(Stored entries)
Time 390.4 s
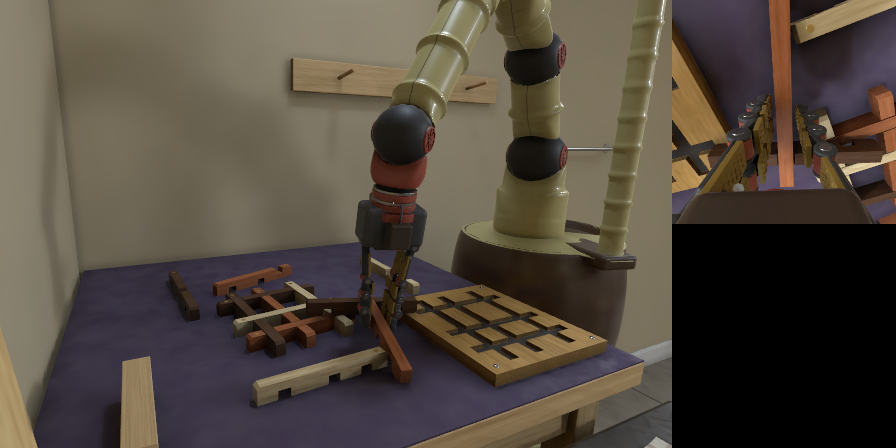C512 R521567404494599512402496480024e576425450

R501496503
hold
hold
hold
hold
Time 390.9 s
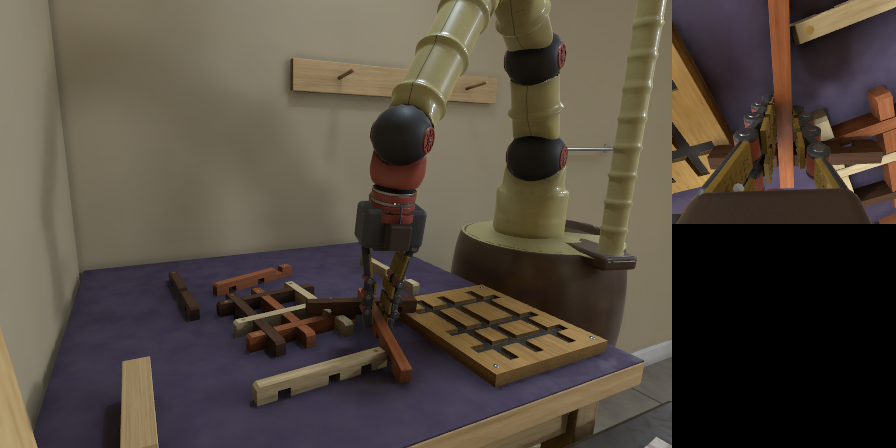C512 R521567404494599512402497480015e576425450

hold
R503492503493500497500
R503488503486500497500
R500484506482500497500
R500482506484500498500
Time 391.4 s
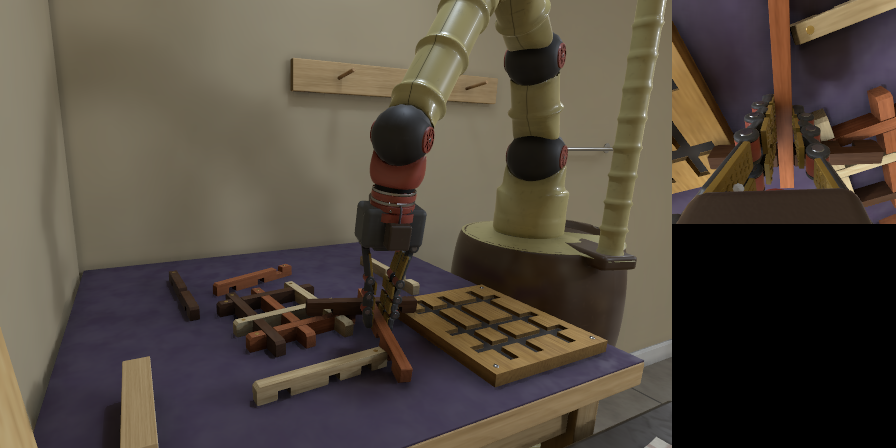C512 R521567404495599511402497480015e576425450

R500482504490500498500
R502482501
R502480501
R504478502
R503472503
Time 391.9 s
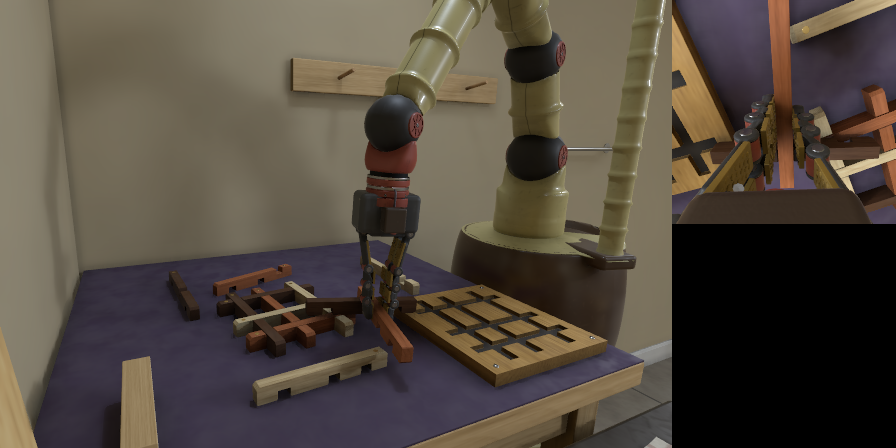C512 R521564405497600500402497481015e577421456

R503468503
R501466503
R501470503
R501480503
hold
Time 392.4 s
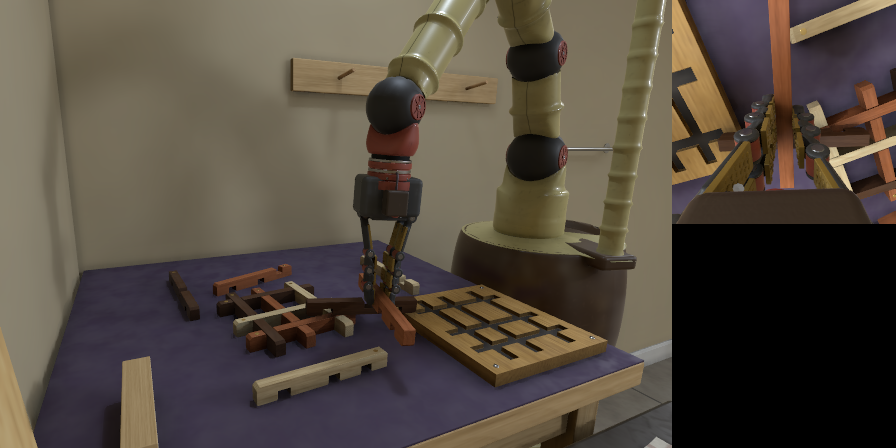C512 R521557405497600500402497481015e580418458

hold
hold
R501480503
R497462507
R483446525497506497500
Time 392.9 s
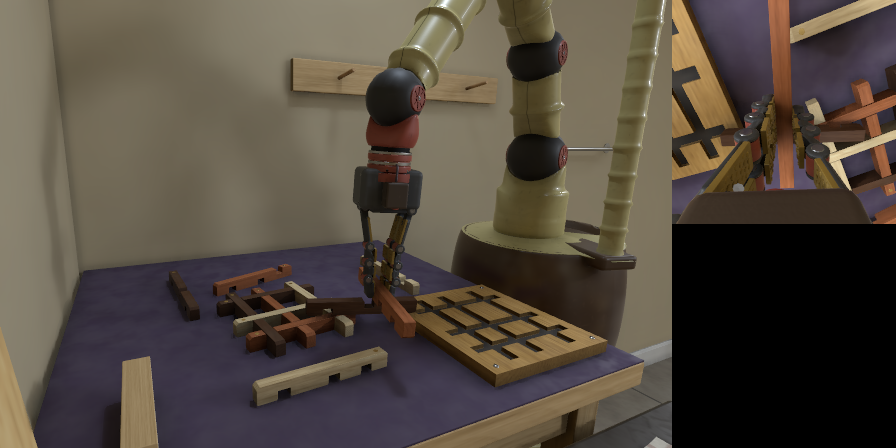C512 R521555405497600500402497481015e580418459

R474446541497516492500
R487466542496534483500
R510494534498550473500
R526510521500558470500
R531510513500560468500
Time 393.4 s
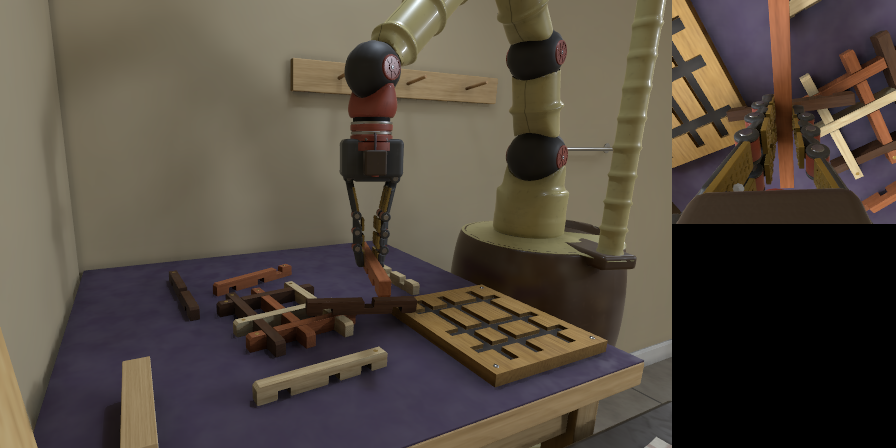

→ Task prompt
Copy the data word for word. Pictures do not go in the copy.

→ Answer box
Time 390.4 s
C512 R521567404494599512402496480024e576425450

R501496503
hold
hold
hold
hold
Time 390.9 s
C512 R521567404494599512402497480015e576425450

hold
R503492503493500497500
R503488503486500497500
R500484506482500497500
R500482506484500498500
Time 391.4 s
C512 R521567404495599511402497480015e576425450

R500482504490500498500
R502482501
R502480501
R504478502
R503472503
Time 391.9 s
C512 R521564405497600500402497481015e577421456

R503468503
R501466503
R501470503
R501480503
hold
Time 392.4 s
C512 R521557405497600500402497481015e580418458

hold
hold
R501480503
R497462507
R483446525497506497500
Time 392.9 s
C512 R521555405497600500402497481015e580418459

R474446541497516492500
R487466542496534483500
R510494534498550473500
R526510521500558470500
R531510513500560468500
Time 393.4 s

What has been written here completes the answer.